On April 1, 2020 (Reiwa 2), the company transitioned to a holding company structure, changing the trade name of Shobunsha Co., Ltd. (the first) to Shobunsha Holdings Co., Ltd. Its business operations were inherited by three companies: Shobunsha Co., Ltd. (the second, renamed on the same day from Shobunsha Preparation Company), Mapuru Co., Ltd., and MEGURU Co., Ltd.

==History==
1960: After working as an outside sales representative for Jinbunsha, Toshio Kuroda founded the company in Higashi-ku, Osaka. His founding principle was to create "maps for the general public," rather than specialized maps. The company initially focused on producing city maps.

1963: A sales office was established in Tokyo, and the publication of Newest was launched. The company also began publishing prefectural maps, road maps by prefecture, and mountain maps, which remain in publication.

1964: The company was incorporated as Shobunsha Co., Ltd.

1968: The headquarters were relocated to Bunkyo-ku, Tokyo.

1970: Published the "Aerial Map EXPO '70" for the Osaka World Expo.

1972: Released its first book-style road atlas, the "Grand Prix Road Atlas."

1977: Relocated its headquarters to Chiyoda-ku, Tokyo.

1978: Entered the travel guidebook market.

1989: Entered the magazine business by launching the travel information magazine Mappuru.

1991: Launched the Super Mapple road map series.

1995: Released the electronic mapping software "Mapple Life" and began operation of its proprietary map database system, "SiMAP," initiating a revision of its map designs.

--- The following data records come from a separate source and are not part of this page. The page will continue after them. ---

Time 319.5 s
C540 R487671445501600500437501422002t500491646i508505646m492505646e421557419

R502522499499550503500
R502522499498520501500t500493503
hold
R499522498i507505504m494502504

1996: Its shares were listed on the over-the-counter market.

1998: Eiji Aoyagi became President.

1999, March: Listed on the Tokyo Stock Exchange, Second Section.

2000, March: Upgraded to the Tokyo Stock Exchange, First Section.[2]

2003: Published its first weekly part-work, Nihon no Meiyu (Japan's Famous Hot Springs).

2005: Shigeo Kuroda became President.

2007: Entered the hotel reservation business.

2008: Launched the Kotorippu travel guidebook series, targeting young women.

2010: Began service for Mappuru Link, a free supplementary app exclusively for readers of the Mappuru travel magazine.

2014: Launched Kotorippu Magazine, a quarterly travel lifestyle magazine complementing the Kotorippu series.

2018: Due to the widespread adoption of smartphone map applications, the company projected a net loss for fiscal year 2018. It subsequently solicited voluntary early retirement for approximately 80 employees, representing about 20% of its workforce.

2020: Transitioned to a holding company structure. Shobunsha Co., Ltd. was renamed Shobunsha Holdings Co., Ltd., while Shobunsha Preparation Company was renamed Shobunsha Co., Ltd. (the second). Business operations were transferred via an absorption-type company split to Shobunsha Co., Ltd. (the second), Mapuru Co., Ltd., and MEGURU Co., Ltd.